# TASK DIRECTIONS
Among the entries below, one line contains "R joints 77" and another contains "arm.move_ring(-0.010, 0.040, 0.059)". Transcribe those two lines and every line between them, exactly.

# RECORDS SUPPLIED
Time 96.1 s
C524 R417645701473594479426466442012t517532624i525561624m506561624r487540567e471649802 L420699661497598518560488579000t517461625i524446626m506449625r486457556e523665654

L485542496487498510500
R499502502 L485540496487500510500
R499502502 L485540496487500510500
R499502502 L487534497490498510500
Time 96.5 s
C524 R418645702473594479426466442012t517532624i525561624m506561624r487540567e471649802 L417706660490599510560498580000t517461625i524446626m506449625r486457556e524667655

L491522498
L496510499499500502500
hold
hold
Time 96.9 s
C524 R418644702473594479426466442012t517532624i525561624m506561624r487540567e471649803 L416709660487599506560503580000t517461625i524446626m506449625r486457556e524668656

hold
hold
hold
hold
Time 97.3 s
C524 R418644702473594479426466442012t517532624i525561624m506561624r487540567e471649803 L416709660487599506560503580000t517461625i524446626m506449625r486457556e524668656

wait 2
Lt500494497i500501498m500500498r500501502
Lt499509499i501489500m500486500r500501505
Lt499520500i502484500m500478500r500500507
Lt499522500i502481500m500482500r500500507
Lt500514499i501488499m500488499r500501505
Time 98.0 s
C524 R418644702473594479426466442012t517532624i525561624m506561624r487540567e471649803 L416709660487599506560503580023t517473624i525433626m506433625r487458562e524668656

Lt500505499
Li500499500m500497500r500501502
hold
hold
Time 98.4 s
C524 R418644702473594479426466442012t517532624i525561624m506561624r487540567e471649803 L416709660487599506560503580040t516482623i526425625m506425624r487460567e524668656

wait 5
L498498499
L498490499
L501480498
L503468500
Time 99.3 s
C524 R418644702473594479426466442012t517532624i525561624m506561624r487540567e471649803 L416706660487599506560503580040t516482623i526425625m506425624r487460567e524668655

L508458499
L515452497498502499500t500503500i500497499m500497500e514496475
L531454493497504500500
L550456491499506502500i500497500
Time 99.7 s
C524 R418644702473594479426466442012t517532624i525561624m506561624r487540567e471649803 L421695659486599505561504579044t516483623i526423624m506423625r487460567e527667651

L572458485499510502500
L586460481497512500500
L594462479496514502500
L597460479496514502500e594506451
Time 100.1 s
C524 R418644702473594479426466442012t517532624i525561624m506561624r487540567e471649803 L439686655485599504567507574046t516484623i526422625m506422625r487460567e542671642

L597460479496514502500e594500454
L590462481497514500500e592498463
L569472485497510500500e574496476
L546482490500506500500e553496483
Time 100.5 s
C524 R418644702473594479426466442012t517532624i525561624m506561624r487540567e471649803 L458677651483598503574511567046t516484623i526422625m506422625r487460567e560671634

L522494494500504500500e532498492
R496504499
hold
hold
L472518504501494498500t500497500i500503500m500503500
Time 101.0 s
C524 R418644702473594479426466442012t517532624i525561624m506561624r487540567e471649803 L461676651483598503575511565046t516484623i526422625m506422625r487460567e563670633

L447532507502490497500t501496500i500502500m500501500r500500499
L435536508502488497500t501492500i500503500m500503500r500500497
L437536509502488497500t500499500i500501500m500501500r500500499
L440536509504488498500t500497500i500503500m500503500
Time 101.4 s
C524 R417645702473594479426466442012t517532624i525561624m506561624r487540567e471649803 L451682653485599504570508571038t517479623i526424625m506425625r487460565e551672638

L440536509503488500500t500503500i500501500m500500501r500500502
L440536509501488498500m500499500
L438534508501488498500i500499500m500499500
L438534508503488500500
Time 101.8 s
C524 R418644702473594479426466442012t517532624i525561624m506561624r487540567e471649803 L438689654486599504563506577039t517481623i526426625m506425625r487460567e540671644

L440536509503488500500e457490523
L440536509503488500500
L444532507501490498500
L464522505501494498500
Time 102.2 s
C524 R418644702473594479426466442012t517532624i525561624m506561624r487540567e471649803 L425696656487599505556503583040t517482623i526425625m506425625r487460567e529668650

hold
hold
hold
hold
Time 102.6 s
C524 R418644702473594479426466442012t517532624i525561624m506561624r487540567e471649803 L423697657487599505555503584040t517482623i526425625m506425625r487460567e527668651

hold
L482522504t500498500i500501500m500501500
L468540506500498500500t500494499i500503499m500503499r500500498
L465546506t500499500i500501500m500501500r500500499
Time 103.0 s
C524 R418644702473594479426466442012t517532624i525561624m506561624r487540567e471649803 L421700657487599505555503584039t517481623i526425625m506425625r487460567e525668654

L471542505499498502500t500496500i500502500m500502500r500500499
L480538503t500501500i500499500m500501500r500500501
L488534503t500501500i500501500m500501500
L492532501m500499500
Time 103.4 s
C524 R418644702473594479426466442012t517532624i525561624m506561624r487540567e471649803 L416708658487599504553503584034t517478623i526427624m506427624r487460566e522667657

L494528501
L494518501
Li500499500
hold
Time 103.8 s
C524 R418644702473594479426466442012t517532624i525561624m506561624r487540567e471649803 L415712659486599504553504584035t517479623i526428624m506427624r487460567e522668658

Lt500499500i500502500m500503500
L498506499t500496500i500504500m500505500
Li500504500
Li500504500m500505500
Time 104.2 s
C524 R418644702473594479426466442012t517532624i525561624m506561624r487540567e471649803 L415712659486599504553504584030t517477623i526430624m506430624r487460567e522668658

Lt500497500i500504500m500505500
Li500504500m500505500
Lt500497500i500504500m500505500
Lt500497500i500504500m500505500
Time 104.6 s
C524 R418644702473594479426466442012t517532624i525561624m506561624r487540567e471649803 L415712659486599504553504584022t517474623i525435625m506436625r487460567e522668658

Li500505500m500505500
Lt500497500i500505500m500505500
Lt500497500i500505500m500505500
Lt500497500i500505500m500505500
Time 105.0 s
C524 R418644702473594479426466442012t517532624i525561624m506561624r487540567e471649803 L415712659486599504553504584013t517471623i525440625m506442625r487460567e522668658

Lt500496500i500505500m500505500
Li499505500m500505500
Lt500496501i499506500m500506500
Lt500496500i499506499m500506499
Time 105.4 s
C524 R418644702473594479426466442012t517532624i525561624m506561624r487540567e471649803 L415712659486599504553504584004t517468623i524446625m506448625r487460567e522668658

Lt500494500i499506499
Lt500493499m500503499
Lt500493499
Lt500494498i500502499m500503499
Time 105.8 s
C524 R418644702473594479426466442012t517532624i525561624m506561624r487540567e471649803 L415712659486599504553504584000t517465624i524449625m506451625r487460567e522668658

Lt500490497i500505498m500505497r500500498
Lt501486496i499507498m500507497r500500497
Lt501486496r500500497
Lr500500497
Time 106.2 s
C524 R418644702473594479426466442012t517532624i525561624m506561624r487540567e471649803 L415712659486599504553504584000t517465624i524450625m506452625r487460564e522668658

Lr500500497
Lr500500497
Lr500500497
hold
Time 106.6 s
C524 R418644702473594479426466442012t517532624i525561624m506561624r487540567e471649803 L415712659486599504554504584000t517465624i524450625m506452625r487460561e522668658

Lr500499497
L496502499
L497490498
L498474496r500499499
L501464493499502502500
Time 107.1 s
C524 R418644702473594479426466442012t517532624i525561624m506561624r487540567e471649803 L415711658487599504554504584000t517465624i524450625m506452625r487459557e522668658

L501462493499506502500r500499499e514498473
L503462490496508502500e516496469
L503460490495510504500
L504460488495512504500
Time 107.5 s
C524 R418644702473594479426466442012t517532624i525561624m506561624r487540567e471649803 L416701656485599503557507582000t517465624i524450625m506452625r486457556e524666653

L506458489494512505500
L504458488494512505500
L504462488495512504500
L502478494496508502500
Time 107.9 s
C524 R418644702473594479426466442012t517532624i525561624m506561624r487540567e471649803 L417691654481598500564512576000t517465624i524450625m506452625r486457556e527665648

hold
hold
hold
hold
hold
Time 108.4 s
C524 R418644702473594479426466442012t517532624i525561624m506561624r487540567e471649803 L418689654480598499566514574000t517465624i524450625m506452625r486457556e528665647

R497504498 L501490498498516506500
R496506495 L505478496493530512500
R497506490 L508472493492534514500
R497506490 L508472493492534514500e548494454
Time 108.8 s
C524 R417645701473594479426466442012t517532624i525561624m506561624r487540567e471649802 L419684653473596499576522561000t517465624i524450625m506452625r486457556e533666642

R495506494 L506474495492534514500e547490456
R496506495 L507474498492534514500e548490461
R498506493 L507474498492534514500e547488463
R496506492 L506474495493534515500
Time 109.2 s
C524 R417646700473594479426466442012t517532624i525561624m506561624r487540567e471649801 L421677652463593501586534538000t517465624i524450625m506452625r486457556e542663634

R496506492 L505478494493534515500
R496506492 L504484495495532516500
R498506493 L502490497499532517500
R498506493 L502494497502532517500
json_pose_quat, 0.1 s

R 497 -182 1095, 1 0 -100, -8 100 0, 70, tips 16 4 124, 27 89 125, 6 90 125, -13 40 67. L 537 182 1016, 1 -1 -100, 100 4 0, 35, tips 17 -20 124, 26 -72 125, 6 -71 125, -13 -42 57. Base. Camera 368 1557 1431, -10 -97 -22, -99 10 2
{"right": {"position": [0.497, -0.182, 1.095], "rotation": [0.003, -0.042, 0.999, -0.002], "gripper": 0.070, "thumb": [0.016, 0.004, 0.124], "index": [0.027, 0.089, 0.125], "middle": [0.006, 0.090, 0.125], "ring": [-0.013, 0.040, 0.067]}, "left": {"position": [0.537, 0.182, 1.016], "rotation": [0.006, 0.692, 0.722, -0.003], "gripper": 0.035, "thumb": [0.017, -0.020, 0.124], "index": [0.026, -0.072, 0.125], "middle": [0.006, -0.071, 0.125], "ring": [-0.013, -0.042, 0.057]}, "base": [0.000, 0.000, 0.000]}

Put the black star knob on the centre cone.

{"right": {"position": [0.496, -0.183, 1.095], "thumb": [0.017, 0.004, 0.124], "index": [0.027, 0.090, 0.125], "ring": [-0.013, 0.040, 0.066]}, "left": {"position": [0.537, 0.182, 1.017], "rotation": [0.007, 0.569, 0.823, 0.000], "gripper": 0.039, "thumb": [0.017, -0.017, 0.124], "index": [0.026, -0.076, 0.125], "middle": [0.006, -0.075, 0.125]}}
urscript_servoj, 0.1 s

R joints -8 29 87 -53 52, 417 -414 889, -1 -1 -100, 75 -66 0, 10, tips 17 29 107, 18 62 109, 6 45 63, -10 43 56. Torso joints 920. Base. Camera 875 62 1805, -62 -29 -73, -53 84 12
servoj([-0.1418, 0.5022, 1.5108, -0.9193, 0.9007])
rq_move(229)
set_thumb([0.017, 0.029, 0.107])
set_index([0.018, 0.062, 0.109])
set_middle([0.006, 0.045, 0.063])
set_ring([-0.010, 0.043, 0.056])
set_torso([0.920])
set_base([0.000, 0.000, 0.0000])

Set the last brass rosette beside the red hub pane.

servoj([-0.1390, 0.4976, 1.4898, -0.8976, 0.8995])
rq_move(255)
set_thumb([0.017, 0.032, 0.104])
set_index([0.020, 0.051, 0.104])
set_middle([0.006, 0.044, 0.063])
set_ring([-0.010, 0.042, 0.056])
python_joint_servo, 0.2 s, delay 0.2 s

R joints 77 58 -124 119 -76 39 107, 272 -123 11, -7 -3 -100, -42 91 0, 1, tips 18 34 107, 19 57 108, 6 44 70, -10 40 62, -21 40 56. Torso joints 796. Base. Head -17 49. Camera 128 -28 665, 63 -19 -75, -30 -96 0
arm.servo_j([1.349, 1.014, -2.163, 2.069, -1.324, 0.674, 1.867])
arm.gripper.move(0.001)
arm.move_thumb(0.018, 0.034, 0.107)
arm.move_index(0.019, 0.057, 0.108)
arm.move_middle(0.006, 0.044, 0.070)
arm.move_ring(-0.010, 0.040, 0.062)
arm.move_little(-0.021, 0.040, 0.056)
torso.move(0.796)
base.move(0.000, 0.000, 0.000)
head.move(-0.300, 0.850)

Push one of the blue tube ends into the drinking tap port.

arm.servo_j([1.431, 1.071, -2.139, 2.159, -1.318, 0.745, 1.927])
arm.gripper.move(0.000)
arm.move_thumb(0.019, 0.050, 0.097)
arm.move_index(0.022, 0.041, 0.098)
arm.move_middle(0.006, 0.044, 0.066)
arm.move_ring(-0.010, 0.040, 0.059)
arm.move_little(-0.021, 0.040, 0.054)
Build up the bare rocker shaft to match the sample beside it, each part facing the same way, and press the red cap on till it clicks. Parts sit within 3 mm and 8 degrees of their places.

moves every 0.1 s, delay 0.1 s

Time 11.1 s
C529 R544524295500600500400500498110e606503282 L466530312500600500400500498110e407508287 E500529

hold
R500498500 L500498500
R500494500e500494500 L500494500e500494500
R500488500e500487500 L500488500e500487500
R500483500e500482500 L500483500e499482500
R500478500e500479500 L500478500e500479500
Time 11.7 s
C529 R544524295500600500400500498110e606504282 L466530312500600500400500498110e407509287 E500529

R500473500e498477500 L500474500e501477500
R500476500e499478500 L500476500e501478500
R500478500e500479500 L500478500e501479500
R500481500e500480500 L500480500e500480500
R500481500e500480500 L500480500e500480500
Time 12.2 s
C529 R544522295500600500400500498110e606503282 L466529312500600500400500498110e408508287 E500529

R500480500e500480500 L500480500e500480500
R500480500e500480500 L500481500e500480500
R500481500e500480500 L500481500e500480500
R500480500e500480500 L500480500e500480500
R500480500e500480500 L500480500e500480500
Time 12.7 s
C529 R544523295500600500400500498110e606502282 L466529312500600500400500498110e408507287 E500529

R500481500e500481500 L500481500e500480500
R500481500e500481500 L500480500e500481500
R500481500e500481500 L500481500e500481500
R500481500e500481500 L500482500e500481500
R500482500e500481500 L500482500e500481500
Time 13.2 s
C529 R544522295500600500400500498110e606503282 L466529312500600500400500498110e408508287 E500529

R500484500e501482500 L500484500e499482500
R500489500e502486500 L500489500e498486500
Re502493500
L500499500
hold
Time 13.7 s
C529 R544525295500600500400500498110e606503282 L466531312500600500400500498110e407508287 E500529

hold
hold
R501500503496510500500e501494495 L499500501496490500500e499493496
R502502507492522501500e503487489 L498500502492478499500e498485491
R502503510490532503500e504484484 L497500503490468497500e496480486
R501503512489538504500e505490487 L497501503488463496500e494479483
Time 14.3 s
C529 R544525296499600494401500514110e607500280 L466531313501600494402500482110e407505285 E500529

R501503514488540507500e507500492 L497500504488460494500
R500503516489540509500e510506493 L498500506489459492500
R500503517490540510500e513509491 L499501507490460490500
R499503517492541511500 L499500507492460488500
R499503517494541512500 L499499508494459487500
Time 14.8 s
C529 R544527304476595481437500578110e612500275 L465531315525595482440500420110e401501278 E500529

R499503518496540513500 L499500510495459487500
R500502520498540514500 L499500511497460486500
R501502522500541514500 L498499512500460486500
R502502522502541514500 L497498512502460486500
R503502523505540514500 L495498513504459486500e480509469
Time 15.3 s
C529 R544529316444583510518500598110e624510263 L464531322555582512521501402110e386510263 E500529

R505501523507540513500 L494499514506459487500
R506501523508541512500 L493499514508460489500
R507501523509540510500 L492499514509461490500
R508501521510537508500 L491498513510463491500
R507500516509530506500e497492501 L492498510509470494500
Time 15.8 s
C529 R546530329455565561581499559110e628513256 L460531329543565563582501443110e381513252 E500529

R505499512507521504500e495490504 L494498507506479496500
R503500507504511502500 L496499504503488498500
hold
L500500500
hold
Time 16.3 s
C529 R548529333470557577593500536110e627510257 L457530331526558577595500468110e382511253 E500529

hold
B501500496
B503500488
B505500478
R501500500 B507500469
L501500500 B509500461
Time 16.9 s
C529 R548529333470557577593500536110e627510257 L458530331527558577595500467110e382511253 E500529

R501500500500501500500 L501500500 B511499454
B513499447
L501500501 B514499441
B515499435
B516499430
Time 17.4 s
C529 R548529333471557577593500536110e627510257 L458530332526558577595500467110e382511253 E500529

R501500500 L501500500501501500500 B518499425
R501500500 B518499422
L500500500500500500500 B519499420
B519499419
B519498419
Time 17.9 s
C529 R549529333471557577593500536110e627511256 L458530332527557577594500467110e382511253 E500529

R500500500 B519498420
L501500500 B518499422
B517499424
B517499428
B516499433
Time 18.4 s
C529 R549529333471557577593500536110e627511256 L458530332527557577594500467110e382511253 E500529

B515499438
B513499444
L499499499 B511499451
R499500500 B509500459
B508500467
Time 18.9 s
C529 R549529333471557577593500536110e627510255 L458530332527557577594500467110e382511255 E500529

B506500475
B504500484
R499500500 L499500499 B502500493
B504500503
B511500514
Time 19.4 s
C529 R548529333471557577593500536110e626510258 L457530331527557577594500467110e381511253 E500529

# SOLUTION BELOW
R joints 77 58 -124 119 -76 39 107, 272 -123 11, -7 -3 -100, -42 91 0, 1, tips 18 34 107, 19 57 108, 6 44 70, -10 40 62, -21 40 56. Torso joints 796. Base. Head -17 49. Camera 128 -28 665, 63 -19 -75, -30 -96 0
arm.servo_j([1.349, 1.014, -2.163, 2.069, -1.324, 0.674, 1.867])
arm.gripper.move(0.001)
arm.move_thumb(0.018, 0.034, 0.107)
arm.move_index(0.019, 0.057, 0.108)
arm.move_middle(0.006, 0.044, 0.070)
arm.move_ring(-0.010, 0.040, 0.062)
arm.move_little(-0.021, 0.040, 0.056)
torso.move(0.796)
base.move(0.000, 0.000, 0.000)
head.move(-0.300, 0.850)

Push one of the blue tube ends into the drinking tap port.

arm.servo_j([1.431, 1.071, -2.139, 2.159, -1.318, 0.745, 1.927])
arm.gripper.move(0.000)
arm.move_thumb(0.019, 0.050, 0.097)
arm.move_index(0.022, 0.041, 0.098)
arm.move_middle(0.006, 0.044, 0.066)
arm.move_ring(-0.010, 0.040, 0.059)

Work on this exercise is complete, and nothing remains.